The above description is only a preferred embodiment of the present invention, and not intended to limit the scope of the present invention, and all modifications of equivalent structures and equivalent processes, which are made by using the contents of the present specification and the accompanying drawings, or directly or indirectly applied to other related technical fields, are included in the scope of the present invention.

Claims

1. A dialect sample data extraction method, the method comprising:

sequencing each dialect group according to city data corresponding to each dialect region, and determining a target dialect region of each dialect group from each sequenced dialect group, wherein the city data comprise medical and aesthetic consumption data and GDP data;

acquiring medical and American dialogue data of a city corresponding to a target dialect area of each dialect group, wherein the acquiring medical and American dialogue data of the city corresponding to the target dialect area of each dialect group comprises the following steps:

acquiring medical and American dialogue data stored in a server of medical and American representative organization of a city corresponding to a target dialect area of each dialect group;

taking the acquired medical and American dialogue data corresponding to each dialect group as dialect sample data;

acquiring a second dialect of each dialect area;

2. The method of claim 1, wherein the city data comprises GDP data, and the sorting each dialect group according to the city data corresponding to each dialect region and determining the target dialect region of each dialect group from each sorted dialect group comprises:

3. The method of claim 1, wherein the city data comprises medical and cosmetic consumption data, and wherein ranking each dialect group according to the city data corresponding to each dialect region and determining a target dialect region for each dialect group from each ranked dialect group comprises:

and according to the medical and American consumption data of the city corresponding to each dialect area, sequencing the dialect areas in each dialect group in a descending order, and taking the dialect area with the preset N positions at the top as the target dialect area of each dialect group.
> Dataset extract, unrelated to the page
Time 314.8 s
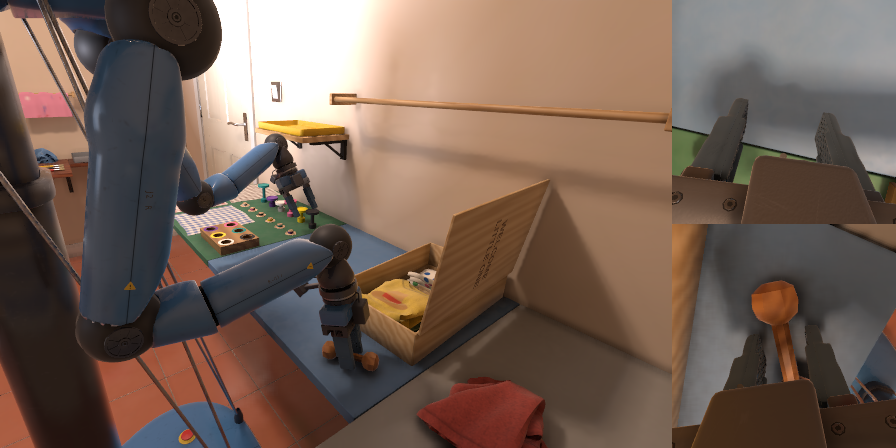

4. The dialect sample data extraction method of claim 1, wherein the medical and beauty representative organization comprises one or more of the following combinations: a medical and beauty representative mechanism and a medical and beauty hospital.

5. The method of dialect sample data extraction of claim 1, the method further comprising:

counting dialect sample data size of each dialect group;

6. An electronic device for operating the dialect sample data extraction method according to any one of claims 1-5, wherein the electronic device comprises a memory and a processor, the memory having stored thereon a dialect sample data extraction program operable on the processor, the dialect sample data extraction program when executed by the processor implementing the steps of:

7. An electronic device for operating the dialect sample data extraction method according to any one of claims 1-5, wherein the electronic device comprises

the determining module is used for sequencing each dialect group according to the city data corresponding to each dialect group, and determining a target dialect group of each dialect group from each sequenced dialect group, wherein the city data comprise medical and aesthetic consumption data and GDP data;

the obtaining module is further configured to obtain medical and American dialogue data of a city corresponding to the target dialect area of each dialect group, and the obtaining module is specifically configured to:

8. A computer readable storage medium having stored thereon a dialect sample data extraction program executable by one or more processors for carrying out the steps of the dialect sample data extraction method of any one of claims 1 to 5.